Servings: 7 servings (1/4 cup / 65 grams each)
Calories per serving: 195 kcal
Ingredients
  • 1 15 oz can low sodium chickpeas
  • 1/4 cup Skippy Natural Creamy Peanut Butter (64 grams)
  • 1/4 cup unsweetened vanilla almond milk (2 oz)
  • 3 tbsp maple syrup (1 1/2 oz)
  • 1 scoop Cellucor Vanilla Casein Protein Powder (34 grams)
  • 1/4 cup Nestle Toll House mini semi-sweet chocolate chips (56 grams)
Instructions
  1. Drain and rinse chickpeas, then remove the outer shells of the chickpeas (the shells should come off easily).

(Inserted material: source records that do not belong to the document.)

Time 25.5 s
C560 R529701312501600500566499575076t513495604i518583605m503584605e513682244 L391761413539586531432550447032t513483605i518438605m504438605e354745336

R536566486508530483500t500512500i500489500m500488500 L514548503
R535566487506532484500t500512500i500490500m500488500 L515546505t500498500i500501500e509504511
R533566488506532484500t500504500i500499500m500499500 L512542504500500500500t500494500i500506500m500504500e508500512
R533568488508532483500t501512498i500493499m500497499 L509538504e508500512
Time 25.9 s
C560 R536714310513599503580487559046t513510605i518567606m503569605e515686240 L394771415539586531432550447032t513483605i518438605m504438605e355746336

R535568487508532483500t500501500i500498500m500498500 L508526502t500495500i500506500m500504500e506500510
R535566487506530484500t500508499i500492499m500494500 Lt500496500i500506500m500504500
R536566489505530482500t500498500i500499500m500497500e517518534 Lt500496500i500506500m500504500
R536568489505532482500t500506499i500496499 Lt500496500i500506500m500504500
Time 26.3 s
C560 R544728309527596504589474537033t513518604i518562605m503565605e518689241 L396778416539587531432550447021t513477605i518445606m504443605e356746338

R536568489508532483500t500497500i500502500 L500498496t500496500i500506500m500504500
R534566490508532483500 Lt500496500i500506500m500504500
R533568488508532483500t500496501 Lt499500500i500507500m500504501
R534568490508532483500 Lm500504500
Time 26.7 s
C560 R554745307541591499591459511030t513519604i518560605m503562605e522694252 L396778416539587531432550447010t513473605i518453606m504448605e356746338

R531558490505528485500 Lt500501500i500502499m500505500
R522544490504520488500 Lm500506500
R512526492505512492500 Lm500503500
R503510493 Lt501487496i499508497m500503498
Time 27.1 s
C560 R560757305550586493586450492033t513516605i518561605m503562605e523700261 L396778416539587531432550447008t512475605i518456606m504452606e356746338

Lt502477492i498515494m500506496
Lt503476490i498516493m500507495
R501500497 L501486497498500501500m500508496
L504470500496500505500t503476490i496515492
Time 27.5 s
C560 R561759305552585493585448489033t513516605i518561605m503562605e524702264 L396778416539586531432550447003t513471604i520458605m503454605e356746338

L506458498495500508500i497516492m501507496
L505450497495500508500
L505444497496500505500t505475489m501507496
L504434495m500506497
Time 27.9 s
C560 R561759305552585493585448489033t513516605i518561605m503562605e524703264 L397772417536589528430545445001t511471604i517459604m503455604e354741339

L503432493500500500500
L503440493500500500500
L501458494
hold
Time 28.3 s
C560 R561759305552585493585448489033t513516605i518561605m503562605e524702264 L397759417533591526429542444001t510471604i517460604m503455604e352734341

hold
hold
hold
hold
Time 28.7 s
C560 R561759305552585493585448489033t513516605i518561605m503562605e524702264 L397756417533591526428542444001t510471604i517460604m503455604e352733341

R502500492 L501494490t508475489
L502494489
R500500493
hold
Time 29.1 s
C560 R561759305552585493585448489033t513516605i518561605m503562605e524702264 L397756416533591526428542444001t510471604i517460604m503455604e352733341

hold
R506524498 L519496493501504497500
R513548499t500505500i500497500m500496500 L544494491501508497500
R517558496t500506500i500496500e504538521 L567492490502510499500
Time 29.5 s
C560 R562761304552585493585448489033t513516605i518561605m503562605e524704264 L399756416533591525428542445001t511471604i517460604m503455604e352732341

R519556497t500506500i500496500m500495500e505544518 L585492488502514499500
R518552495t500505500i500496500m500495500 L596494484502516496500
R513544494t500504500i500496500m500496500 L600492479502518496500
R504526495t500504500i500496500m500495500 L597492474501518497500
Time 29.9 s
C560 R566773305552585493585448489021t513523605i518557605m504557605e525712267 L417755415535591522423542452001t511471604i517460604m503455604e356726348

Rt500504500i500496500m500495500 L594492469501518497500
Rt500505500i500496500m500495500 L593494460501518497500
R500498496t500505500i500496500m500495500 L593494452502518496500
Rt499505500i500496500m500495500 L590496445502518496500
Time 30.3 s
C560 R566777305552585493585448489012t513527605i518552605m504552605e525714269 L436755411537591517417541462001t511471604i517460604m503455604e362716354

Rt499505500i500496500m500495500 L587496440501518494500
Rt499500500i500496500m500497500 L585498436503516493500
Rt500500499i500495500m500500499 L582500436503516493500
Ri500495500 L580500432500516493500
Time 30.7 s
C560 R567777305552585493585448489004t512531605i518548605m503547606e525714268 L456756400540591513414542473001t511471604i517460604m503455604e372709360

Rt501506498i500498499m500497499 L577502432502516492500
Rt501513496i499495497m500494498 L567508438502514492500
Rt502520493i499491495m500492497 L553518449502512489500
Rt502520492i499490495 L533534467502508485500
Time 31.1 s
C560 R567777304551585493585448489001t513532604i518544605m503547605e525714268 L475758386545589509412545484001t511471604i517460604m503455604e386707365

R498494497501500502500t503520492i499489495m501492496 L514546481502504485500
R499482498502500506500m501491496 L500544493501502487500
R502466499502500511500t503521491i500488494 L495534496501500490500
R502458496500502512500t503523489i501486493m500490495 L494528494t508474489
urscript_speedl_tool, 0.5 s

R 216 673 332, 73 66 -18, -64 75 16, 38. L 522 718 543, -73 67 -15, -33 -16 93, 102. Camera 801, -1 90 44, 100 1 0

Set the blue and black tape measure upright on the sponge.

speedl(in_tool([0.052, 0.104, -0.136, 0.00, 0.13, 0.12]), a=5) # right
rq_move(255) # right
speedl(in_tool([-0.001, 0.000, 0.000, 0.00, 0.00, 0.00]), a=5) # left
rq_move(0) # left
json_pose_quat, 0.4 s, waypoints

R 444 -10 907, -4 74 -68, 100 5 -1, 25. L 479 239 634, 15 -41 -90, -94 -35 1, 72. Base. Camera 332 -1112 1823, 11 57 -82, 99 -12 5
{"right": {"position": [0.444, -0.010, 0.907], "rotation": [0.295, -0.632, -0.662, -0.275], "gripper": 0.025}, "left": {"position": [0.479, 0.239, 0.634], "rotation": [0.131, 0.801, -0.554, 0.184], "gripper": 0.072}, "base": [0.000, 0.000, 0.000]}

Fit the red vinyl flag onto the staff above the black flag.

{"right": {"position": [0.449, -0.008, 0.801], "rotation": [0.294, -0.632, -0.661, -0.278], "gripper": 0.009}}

  2. Add chickpeas, almond milk, maple syrup, and melted peanut butter to a food processor or powerful blender.  Blend until smooth - you may have to stop and scrape the sides once or twice to help facilitate blending.  Try to avoid adding extra liquid unless you really need it.

  3. Add protein powder to the food processor and continue to blend until mixed in and a thick dough has formed.

  4. Remove the dough from the food processor and fold in chocolate chips.

  5. Store in the refrigerator for up to 2 weeks.

Nutrition Facts
Peanut Butter Protein Cookie Dough
Amount Per Serving
Calories 195 Calories from Fat 72
% Daily Value*
Fat 8g12%
Cholesterol 3mg1%
Sodium 181mg8%
Potassium 144mg4%
Carbohydrates 23g8%
Fiber 3g13%
Sugar 11g12%
Protein 9g18%
* Percent Daily Values are based on a 2000 calorie diet.